结果证明总是最多使用 (11/9)b + 1 个子列表给出解决方案，其中 b 是最优解决方案使用的子列表数量 (Yue, 1990)。

【讨论】：

您好，谢谢您的回答。发布问题后，我采用了类似的方法。很高兴确认它足够好。这篇论文看起来很有趣，谢谢你的链接。

【解决方案2】：

我会争辩说，这更像是一个算法问题，而不是特定于 python 的问题——但一种让我感觉足够简单的算法是对列表进行排序，并创建“桶”（子列表) 以 max 元素开始，从列表的最前面添加，直到无法添加为止。

在 Python 中可能看起来像列表

x = [1.5, 3, 4, 2.5 , 1, 4, 0.5]
x.sort()
buckets = []

while True:
    # if the list is empty, break
    if x == []:
        break

    last_elem = x.pop()  # pop removes the last element and returns it
    new_bucket = [last_elem]  # create a new bucket initially with just that
    new_bucket_sum = last_elem

    # for the remaining numbers
    num_added = 0
    for num in x:
        if num + new_bucket_sum > 5:
            break
        new_bucket.append(num) # add it to the sub-list
        new_bucket_sum += num  # account for the sum
        num_added += 1  # increase our count for this iteration

    buckets.append(new_bucket)  # add the bucket
    x = x[num_added:]  # take a sub-list of x (getting rid of the numbers added)

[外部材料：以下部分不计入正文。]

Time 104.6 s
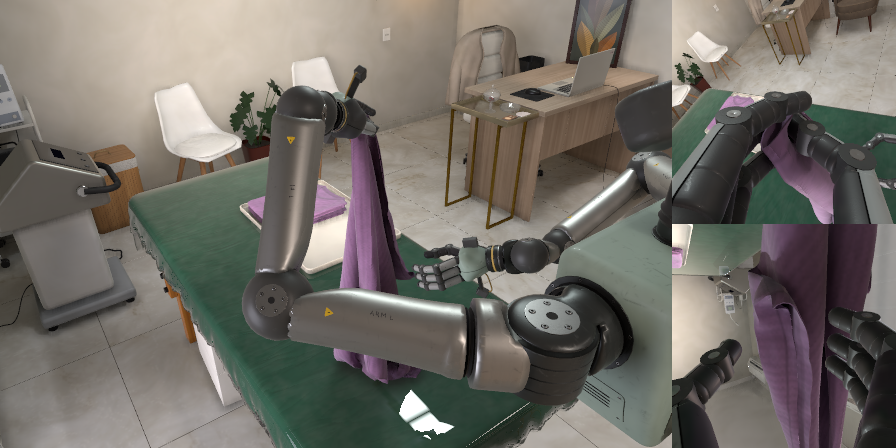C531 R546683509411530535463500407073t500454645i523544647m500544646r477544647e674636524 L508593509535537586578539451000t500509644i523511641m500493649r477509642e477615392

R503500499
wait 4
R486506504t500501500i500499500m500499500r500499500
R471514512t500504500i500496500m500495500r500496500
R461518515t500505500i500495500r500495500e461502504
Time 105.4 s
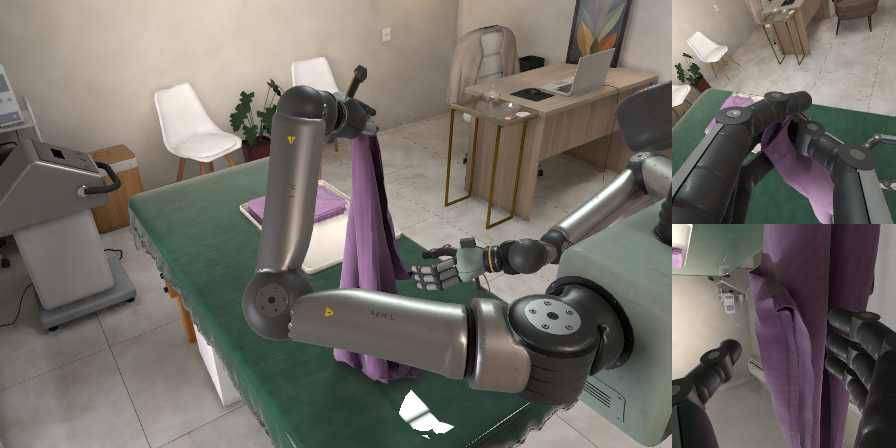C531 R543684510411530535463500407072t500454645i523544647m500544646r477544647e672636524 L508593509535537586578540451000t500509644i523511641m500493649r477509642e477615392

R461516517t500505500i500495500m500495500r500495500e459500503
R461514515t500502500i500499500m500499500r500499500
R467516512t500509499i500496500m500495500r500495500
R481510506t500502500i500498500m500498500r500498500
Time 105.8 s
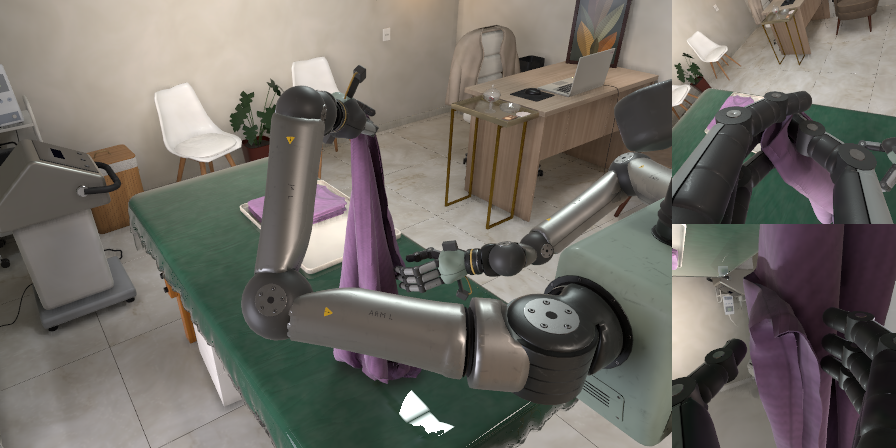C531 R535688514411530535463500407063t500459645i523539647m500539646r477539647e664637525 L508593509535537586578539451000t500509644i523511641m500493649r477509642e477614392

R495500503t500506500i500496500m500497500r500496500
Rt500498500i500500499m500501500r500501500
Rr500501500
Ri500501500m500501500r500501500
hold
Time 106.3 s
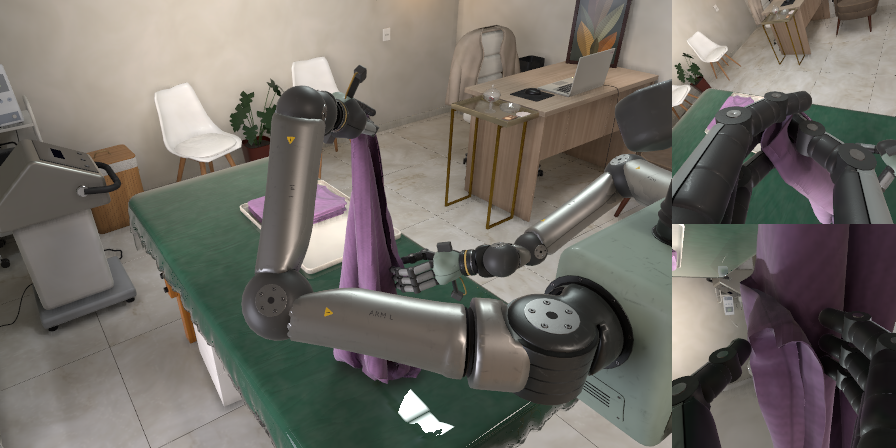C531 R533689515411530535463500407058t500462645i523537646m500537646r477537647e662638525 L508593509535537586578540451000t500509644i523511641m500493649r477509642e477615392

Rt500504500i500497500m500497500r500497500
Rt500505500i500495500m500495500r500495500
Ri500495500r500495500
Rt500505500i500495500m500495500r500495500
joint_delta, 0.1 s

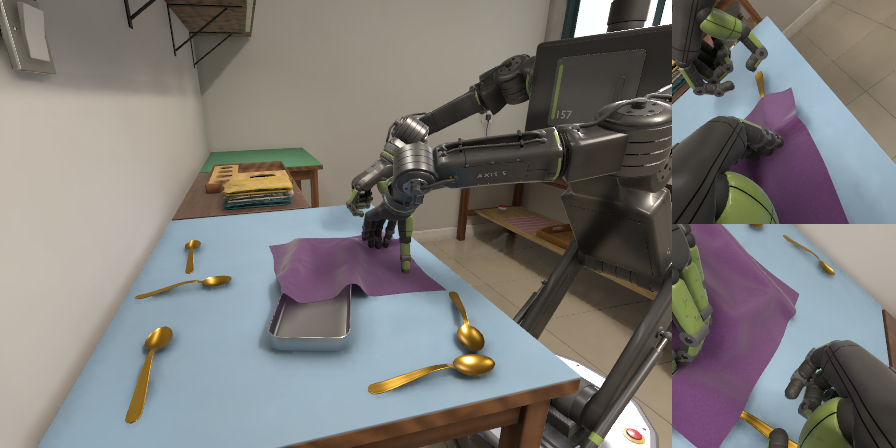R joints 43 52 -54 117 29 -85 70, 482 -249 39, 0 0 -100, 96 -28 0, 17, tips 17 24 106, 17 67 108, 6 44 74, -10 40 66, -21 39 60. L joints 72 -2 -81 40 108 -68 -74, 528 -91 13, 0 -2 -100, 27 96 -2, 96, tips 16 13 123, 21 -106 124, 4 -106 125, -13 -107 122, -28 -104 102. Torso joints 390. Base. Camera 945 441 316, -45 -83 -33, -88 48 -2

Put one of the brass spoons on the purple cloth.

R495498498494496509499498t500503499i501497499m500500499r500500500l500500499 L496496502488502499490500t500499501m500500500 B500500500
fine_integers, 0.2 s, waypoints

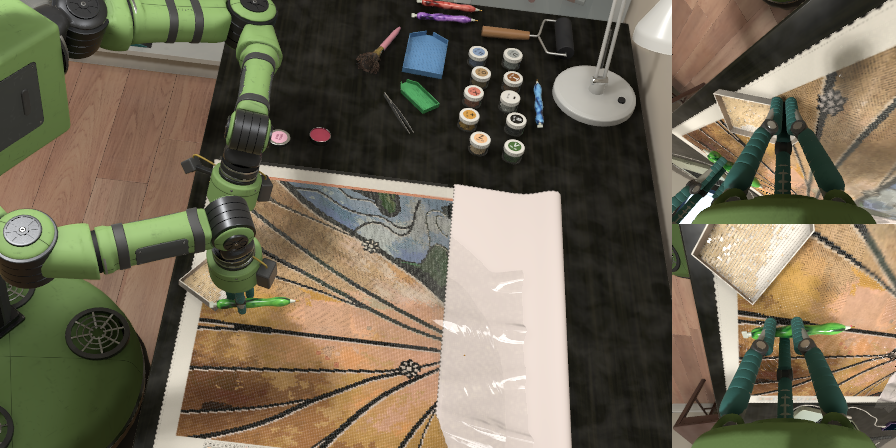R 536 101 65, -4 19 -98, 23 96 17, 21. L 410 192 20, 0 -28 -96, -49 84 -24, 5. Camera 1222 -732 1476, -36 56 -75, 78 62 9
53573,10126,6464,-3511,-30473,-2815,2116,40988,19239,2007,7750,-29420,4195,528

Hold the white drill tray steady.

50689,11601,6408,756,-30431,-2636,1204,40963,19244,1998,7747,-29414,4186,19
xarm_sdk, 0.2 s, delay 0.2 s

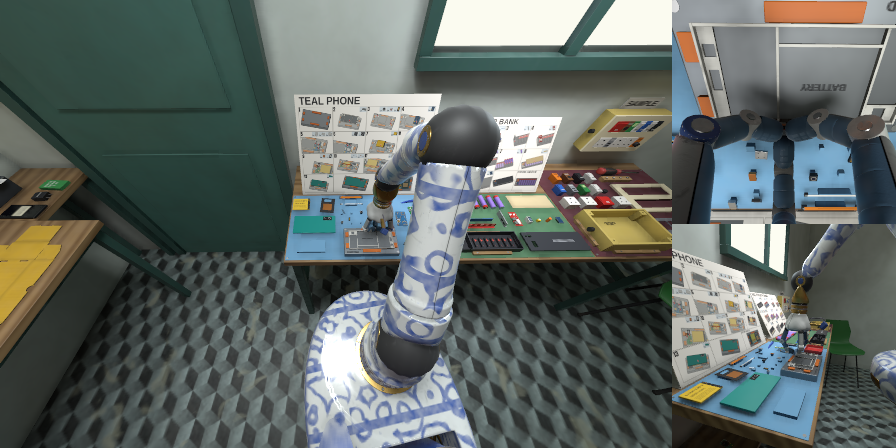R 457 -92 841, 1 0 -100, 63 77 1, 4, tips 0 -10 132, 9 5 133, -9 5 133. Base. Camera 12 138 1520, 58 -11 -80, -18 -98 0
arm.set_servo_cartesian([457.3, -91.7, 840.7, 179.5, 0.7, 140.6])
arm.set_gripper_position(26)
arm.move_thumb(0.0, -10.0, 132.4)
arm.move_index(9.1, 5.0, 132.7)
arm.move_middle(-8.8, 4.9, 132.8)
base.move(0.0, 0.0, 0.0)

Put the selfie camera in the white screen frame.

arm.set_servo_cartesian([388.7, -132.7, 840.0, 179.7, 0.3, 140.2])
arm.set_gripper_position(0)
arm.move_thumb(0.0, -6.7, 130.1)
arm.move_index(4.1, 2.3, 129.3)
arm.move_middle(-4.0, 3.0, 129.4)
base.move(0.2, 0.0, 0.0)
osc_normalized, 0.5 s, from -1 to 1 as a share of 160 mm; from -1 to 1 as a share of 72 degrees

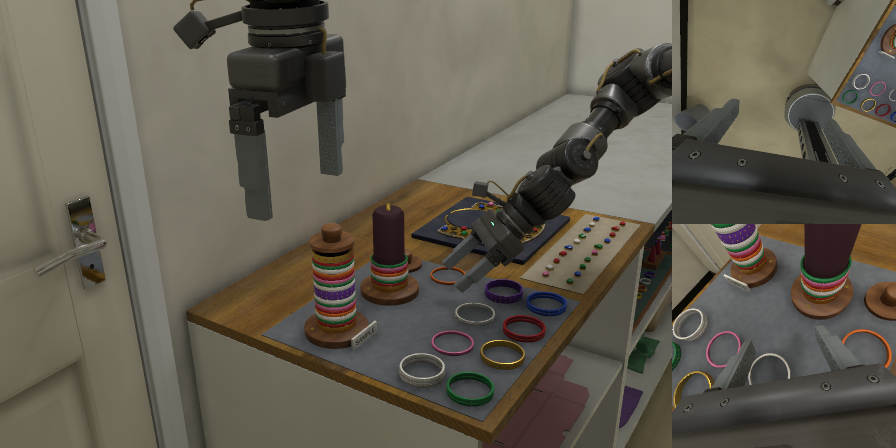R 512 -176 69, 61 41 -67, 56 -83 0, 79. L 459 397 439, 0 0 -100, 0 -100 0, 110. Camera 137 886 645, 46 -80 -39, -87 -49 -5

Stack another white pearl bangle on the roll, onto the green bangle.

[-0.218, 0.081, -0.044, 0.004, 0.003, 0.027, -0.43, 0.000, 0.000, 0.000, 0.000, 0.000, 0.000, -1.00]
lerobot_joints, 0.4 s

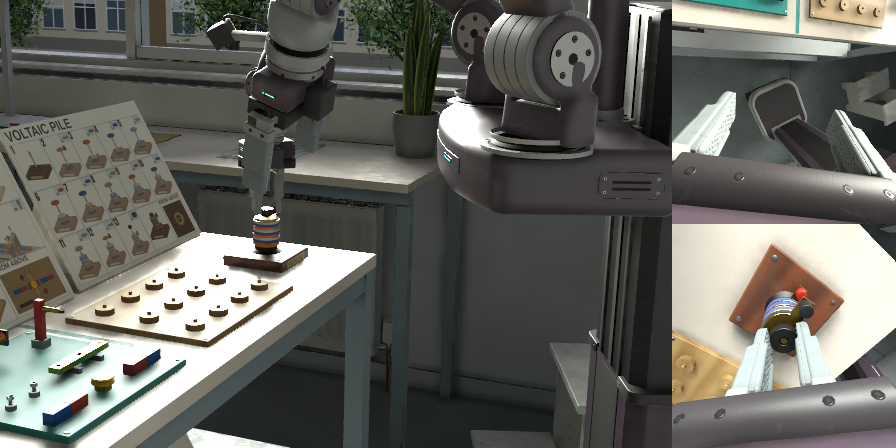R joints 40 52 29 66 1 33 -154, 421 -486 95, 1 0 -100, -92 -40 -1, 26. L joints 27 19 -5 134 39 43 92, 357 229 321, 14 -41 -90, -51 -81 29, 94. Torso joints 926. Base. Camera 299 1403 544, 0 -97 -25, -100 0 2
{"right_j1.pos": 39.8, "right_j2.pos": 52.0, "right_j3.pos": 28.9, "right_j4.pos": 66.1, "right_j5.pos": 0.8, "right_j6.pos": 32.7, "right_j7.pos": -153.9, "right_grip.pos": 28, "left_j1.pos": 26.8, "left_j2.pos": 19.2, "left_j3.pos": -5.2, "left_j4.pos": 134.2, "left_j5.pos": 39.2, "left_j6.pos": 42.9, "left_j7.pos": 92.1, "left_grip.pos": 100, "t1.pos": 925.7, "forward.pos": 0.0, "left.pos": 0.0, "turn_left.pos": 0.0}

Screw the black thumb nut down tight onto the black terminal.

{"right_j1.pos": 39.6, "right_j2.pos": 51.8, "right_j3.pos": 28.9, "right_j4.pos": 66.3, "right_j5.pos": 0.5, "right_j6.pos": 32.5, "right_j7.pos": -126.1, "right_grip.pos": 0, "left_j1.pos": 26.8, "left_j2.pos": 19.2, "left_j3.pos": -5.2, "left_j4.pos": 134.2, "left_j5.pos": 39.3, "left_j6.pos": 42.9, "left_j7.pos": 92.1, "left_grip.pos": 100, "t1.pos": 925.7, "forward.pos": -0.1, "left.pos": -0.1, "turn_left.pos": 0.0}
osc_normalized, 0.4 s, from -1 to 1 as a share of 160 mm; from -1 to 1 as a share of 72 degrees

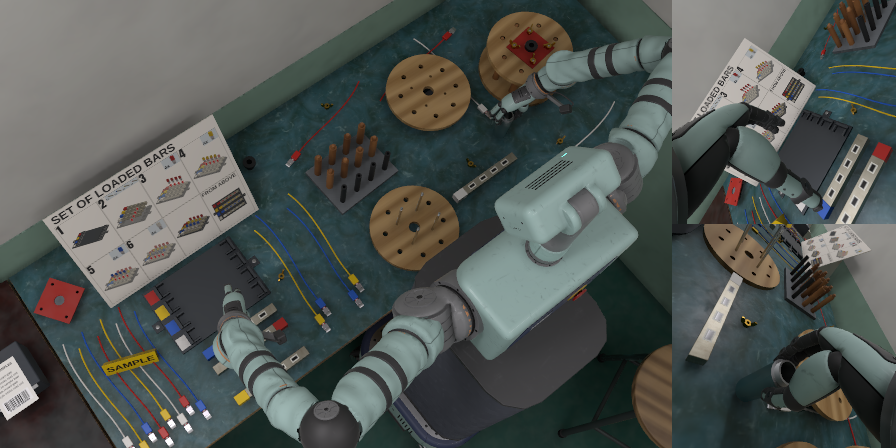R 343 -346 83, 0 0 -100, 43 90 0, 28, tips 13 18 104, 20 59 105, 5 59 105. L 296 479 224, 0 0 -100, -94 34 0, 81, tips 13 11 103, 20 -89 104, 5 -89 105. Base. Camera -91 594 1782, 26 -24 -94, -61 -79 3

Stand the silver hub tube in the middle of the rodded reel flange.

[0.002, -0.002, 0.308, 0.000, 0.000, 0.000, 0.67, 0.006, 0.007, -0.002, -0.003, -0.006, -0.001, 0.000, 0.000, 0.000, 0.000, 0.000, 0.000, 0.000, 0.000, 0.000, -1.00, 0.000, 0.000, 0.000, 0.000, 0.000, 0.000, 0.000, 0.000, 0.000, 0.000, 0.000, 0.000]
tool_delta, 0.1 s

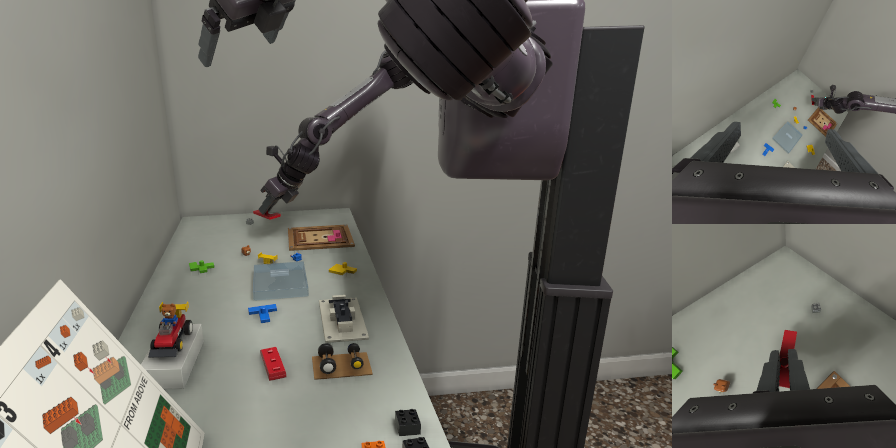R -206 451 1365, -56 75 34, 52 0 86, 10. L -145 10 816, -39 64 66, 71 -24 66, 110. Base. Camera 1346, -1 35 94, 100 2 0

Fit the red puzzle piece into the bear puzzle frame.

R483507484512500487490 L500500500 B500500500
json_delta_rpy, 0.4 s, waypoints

    # Note that we now recurse until all numbers have been placed in to buckets

# After this for loop breaks, you have all the buckets
print(buckets)

这是我的直觉。我会说有更多“pythonic”的方式来编写该算法，但由于您是 Python 新手，我认为将其分解和评论可能会有所帮助。那里可能还有更好的算法。干杯

【讨论】：

非常感谢您的回答。你是对的，这更像是一个算法类型的问题，但你的 python 插图很有帮助。我最终采用了类似的方法。

【解决方案3】：

只是想补充一点，如果生成的列表列表的元素必须保持其原始顺序（相对于输入列表），那么您可以这样做：

elts = [1.5, 3, 4, 2.5 , 1, 4, 0.5]
res = []

temp = []      # for accumulating the numbers
temp_sum = 0   # the sum of the accumulated numbers

for e in elts:
    temp_sum += e    # update the sum with current element
    if temp_sum > 5:
        # if updating the sum with the current element
        # makes the sum overshoot the limit
        # then don't accumulate the current element
        # instead ...
        res.append(temp)  # append the previously accumulated elements to the result
        temp = [e]        # start a new accumulator with the current element
        temp_sum = e      # start a new accumulated sum with the current element
    else:
        # if updating the sum with the current element
        # does not make the sum overshoot the limit ...
        temp.append(e)    # accumulate current element

# finally, append the last seen accumulator to the result
res.append(temp)

结果 res 将是 [[1.5, 3], [4], [2.5, 1], [4, 0.5]]

【讨论】：

【解决方案4】：

我喜欢这个挑战，所以我根据基本列表的随机抽样创建了一个heuristic algorythm。因此它会寻找最佳解决方案，直到预设给定的迭代次数：

import numpy as np


#base_randlist = np.random.random(200) * 5

base_randlist = np.array([1.5, 3, 4, 2.5 , 1, 4, 0.5])

print(base_randlist)

sets = []
for i in range(10000):

    set_ = []
    subset = []
    randlist = base_randlist

    while randlist.shape[0] != 0:
        while True:
            if randlist.shape[0] == 0:
                set_.append(subset)
                break
            ind = np.random.randint(0, randlist.shape[0])
            last_subset = subset.copy()
            subset.append(randlist[ind])

            if sum(subset) <= 5:
                randlist = np.delete(randlist, ind)
            else:
                set_.append(last_subset)
                subset = []
                break
    sets.append(set_)

min_setnum = np.inf
for i, s in enumerate(sets):
    if min_setnum > len(s):
        min_setnum = len(s)
        min_ind = i

print(sets[min_ind])
print(min_setnum)

输出：

[1.5 3.  4.  2.5 1.  4.  0.5]
[[3.0, 0.5], [1.5, 2.5], [4.0], [4.0, 1.0]]
4

【讨论】：